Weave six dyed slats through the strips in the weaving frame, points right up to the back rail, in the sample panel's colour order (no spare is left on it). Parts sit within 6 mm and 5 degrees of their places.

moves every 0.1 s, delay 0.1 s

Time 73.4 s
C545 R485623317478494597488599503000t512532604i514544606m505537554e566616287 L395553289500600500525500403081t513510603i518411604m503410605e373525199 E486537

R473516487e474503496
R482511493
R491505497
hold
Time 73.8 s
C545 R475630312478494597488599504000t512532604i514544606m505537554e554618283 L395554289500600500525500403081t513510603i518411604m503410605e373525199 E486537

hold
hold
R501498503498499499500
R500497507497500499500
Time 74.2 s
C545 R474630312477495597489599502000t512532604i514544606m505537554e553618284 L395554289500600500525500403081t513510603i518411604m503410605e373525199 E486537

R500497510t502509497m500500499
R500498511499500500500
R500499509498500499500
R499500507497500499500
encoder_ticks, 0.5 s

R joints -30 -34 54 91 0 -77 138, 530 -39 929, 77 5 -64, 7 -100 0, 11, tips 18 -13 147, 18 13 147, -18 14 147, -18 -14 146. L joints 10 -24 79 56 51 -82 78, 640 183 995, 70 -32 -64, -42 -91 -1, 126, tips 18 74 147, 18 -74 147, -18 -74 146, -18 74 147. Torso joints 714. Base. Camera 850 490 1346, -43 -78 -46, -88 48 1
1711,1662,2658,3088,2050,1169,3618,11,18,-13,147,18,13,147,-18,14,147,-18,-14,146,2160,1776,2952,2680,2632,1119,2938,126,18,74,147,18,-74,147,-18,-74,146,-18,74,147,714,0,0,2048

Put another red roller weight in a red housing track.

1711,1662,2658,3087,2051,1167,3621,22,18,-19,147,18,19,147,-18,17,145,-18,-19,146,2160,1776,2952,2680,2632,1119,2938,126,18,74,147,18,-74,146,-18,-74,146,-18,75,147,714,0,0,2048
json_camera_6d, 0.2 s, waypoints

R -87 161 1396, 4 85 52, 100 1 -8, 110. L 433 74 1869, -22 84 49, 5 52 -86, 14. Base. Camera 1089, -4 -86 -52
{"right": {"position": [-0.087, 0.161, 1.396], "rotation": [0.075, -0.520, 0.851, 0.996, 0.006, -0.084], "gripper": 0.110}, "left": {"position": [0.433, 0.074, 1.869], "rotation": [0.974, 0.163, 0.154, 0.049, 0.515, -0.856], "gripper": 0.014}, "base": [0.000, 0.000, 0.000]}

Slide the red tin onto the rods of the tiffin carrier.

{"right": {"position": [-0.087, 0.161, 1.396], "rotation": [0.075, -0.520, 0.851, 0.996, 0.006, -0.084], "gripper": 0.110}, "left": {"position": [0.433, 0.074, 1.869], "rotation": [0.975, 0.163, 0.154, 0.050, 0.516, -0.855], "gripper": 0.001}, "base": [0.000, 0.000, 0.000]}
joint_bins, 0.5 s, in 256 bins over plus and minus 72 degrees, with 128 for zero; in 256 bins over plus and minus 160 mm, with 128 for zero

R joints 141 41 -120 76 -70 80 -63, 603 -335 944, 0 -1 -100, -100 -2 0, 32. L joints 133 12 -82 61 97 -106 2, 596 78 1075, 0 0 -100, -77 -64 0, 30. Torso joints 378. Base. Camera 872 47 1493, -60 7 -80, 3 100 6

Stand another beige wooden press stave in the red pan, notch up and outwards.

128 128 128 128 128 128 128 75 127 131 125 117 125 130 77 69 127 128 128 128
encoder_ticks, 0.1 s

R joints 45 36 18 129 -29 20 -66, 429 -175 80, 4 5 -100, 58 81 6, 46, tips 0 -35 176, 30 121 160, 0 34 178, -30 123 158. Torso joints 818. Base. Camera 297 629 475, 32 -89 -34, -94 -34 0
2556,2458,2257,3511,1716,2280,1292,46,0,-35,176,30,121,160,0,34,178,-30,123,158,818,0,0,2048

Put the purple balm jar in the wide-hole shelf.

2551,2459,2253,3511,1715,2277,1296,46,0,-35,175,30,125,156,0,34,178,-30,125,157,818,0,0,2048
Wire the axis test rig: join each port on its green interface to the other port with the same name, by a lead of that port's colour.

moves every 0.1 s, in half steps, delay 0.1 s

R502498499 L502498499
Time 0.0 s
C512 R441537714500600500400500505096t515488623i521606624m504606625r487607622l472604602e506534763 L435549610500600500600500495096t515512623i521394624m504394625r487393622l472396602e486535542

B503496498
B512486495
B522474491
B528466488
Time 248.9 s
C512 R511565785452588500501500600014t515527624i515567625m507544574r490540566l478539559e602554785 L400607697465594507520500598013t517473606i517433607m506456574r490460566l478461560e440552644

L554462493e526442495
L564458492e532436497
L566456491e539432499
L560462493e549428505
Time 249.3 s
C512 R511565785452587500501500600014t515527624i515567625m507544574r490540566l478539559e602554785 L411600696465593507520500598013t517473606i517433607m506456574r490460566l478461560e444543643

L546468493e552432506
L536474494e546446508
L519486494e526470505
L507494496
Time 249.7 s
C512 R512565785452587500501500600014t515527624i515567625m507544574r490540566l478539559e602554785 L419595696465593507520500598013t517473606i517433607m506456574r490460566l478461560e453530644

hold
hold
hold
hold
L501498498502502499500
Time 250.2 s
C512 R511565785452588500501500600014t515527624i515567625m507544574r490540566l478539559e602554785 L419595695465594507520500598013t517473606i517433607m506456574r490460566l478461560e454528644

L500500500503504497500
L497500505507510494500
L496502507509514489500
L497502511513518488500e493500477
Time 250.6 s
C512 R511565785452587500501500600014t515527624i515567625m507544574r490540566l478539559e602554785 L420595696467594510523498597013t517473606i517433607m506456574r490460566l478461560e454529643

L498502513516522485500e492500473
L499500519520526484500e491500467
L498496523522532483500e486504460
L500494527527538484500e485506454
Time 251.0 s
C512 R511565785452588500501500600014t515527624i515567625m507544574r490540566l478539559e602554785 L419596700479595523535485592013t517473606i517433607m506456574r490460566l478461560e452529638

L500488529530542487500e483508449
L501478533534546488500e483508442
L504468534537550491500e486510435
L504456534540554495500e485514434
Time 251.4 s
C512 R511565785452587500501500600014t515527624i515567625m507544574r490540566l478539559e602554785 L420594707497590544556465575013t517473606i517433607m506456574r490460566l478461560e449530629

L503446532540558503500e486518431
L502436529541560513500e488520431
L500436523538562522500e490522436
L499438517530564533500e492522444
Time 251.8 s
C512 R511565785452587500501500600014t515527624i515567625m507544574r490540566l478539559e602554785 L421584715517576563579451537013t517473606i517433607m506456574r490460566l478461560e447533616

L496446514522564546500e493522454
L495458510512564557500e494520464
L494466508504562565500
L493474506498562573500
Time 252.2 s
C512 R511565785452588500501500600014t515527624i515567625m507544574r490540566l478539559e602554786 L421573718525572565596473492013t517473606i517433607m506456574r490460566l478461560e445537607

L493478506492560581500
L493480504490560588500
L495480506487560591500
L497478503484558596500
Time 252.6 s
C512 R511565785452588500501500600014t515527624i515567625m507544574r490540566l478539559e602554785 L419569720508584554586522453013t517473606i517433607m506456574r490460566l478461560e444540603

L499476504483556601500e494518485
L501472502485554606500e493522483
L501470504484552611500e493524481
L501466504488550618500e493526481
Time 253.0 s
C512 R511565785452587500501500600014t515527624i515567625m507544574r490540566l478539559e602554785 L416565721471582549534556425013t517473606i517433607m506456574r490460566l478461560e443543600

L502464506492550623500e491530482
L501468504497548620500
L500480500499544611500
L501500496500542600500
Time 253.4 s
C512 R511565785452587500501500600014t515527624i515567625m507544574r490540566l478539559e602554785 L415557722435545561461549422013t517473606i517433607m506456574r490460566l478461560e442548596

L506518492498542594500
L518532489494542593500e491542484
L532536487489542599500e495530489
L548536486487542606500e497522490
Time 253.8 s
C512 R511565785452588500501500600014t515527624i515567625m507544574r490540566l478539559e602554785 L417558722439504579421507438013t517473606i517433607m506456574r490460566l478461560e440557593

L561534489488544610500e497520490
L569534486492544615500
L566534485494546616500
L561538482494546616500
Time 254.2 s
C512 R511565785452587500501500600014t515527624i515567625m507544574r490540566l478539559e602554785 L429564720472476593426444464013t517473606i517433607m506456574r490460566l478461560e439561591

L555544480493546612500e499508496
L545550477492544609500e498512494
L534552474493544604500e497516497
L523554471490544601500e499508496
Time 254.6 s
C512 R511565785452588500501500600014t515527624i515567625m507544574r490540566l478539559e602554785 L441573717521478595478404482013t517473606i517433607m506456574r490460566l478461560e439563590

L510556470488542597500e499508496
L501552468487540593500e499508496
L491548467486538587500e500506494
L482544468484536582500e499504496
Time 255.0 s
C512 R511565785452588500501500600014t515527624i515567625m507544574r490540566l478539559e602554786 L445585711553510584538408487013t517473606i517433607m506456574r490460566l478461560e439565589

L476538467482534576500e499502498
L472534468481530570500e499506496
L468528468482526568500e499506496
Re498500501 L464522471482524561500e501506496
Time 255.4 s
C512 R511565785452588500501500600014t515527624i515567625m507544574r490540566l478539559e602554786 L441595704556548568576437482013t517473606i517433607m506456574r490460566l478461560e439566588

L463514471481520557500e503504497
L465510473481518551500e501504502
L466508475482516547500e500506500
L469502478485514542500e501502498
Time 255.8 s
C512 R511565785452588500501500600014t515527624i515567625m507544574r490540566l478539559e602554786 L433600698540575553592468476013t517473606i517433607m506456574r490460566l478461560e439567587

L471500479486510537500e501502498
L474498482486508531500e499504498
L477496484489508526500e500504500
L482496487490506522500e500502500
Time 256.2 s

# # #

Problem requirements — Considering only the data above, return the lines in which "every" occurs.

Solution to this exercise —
moves every 0.1 s, delay 0.1 s
moves every 0.1 s, in half steps, delay 0.1 s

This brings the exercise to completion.